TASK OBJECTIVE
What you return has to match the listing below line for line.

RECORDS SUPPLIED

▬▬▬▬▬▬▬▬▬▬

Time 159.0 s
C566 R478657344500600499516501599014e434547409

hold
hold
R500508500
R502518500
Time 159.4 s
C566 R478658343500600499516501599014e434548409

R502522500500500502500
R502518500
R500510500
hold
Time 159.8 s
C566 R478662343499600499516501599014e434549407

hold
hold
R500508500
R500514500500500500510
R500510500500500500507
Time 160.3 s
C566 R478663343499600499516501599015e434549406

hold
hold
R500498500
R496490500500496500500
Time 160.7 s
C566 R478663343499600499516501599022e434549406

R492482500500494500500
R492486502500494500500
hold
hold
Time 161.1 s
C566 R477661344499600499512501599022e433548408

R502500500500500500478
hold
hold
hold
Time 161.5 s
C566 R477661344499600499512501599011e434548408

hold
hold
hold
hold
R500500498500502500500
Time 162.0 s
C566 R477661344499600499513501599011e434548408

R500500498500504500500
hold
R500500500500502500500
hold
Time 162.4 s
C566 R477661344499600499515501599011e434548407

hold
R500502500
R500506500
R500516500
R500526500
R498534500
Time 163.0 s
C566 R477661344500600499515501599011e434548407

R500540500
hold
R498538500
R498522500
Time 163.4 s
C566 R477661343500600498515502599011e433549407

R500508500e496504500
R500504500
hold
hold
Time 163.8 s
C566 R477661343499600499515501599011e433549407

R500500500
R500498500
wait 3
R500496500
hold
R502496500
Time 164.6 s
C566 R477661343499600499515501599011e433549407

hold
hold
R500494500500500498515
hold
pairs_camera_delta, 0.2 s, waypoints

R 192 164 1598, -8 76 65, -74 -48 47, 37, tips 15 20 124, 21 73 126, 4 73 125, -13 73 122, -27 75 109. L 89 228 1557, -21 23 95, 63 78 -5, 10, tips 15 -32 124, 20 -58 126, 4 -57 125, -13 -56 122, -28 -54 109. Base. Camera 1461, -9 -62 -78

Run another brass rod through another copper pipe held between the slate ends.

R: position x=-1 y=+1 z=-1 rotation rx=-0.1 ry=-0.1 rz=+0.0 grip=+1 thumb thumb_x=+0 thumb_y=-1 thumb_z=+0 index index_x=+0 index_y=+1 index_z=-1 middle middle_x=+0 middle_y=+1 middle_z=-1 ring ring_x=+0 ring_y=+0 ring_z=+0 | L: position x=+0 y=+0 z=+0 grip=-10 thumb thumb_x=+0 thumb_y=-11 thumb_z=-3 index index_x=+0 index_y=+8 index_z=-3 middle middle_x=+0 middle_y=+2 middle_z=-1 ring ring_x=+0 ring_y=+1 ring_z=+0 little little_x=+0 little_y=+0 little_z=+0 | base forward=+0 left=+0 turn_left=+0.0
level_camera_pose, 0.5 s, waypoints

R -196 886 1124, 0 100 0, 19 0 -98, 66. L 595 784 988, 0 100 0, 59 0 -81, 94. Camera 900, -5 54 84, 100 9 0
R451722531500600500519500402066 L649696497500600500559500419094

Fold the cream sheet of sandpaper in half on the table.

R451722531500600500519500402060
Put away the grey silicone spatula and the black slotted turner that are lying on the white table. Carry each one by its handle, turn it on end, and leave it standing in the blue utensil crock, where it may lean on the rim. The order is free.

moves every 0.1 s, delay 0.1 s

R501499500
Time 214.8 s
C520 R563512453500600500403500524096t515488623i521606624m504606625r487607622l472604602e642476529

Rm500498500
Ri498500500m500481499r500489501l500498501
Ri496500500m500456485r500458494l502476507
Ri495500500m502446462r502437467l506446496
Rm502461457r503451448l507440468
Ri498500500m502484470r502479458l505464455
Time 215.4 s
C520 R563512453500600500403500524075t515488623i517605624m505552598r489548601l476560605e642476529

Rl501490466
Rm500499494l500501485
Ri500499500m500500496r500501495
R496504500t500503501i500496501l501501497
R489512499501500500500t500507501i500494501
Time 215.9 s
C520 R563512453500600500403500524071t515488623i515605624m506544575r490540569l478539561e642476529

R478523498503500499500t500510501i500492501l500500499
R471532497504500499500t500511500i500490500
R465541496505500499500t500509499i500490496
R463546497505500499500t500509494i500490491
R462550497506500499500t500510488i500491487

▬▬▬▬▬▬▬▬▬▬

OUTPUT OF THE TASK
Time 159.0 s
C566 R478657344500600499516501599014e434547409

hold
hold
R500508500
R502518500
Time 159.4 s
C566 R478658343500600499516501599014e434548409

R502522500500500502500
R502518500
R500510500
hold
Time 159.8 s
C566 R478662343499600499516501599014e434549407

hold
hold
R500508500
R500514500500500500510
R500510500500500500507
Time 160.3 s
C566 R478663343499600499516501599015e434549406

hold
hold
R500498500
R496490500500496500500
Time 160.7 s
C566 R478663343499600499516501599022e434549406

R492482500500494500500
R492486502500494500500
hold
hold
Time 161.1 s
C566 R477661344499600499512501599022e433548408

R502500500500500500478
hold
hold
hold
Time 161.5 s
C566 R477661344499600499512501599011e434548408

hold
hold
hold
hold
R500500498500502500500
Time 162.0 s
C566 R477661344499600499513501599011e434548408

R500500498500504500500
hold
R500500500500502500500
hold
Time 162.4 s
C566 R477661344499600499515501599011e434548407

hold
R500502500
R500506500
R500516500
R500526500
R498534500
Time 163.0 s
C566 R477661344500600499515501599011e434548407

R500540500
hold
R498538500
R498522500
Time 163.4 s
C566 R477661343500600498515502599011e433549407

R500508500e496504500
R500504500
hold
hold
Time 163.8 s
C566 R477661343499600499515501599011e433549407

R500500500
R500498500
wait 3
R500496500
hold
R502496500
Time 164.6 s
C566 R477661343499600499515501599011e433549407

hold
hold
R500494500500500498515
hold
pairs_camera_delta, 0.2 s, waypoints

R 192 164 1598, -8 76 65, -74 -48 47, 37, tips 15 20 124, 21 73 126, 4 73 125, -13 73 122, -27 75 109. L 89 228 1557, -21 23 95, 63 78 -5, 10, tips 15 -32 124, 20 -58 126, 4 -57 125, -13 -56 122, -28 -54 109. Base. Camera 1461, -9 -62 -78

Run another brass rod through another copper pipe held between the slate ends.

R: position x=-1 y=+1 z=-1 rotation rx=-0.1 ry=-0.1 rz=+0.0 grip=+1 thumb thumb_x=+0 thumb_y=-1 thumb_z=+0 index index_x=+0 index_y=+1 index_z=-1 middle middle_x=+0 middle_y=+1 middle_z=-1 ring ring_x=+0 ring_y=+0 ring_z=+0 | L: position x=+0 y=+0 z=+0 grip=-10 thumb thumb_x=+0 thumb_y=-11 thumb_z=-3 index index_x=+0 index_y=+8 index_z=-3 middle middle_x=+0 middle_y=+2 middle_z=-1 ring ring_x=+0 ring_y=+1 ring_z=+0 little little_x=+0 little_y=+0 little_z=+0 | base forward=+0 left=+0 turn_left=+0.0
level_camera_pose, 0.5 s, waypoints

R -196 886 1124, 0 100 0, 19 0 -98, 66. L 595 784 988, 0 100 0, 59 0 -81, 94. Camera 900, -5 54 84, 100 9 0
R451722531500600500519500402066 L649696497500600500559500419094

Fold the cream sheet of sandpaper in half on the table.

R451722531500600500519500402060
Put away the grey silicone spatula and the black slotted turner that are lying on the white table. Carry each one by its handle, turn it on end, and leave it standing in the blue utensil crock, where it may lean on the rim. The order is free.

moves every 0.1 s, delay 0.1 s

R501499500
Time 214.8 s
C520 R563512453500600500403500524096t515488623i521606624m504606625r487607622l472604602e642476529

Rm500498500
Ri498500500m500481499r500489501l500498501
Ri496500500m500456485r500458494l502476507
Ri495500500m502446462r502437467l506446496
Rm502461457r503451448l507440468
Ri498500500m502484470r502479458l505464455
Time 215.4 s
C520 R563512453500600500403500524075t515488623i517605624m505552598r489548601l476560605e642476529

Rl501490466
Rm500499494l500501485
Ri500499500m500500496r500501495
R496504500t500503501i500496501l501501497
R489512499501500500500t500507501i500494501
Time 215.9 s
C520 R563512453500600500403500524071t515488623i515605624m506544575r490540569l478539561e642476529

R478523498503500499500t500510501i500492501l500500499
R471532497504500499500t500511500i500490500
R465541496505500499500t500509499i500490496
R463546497505500499500t500509494i500490491
R462550497506500499500t500510488i500491487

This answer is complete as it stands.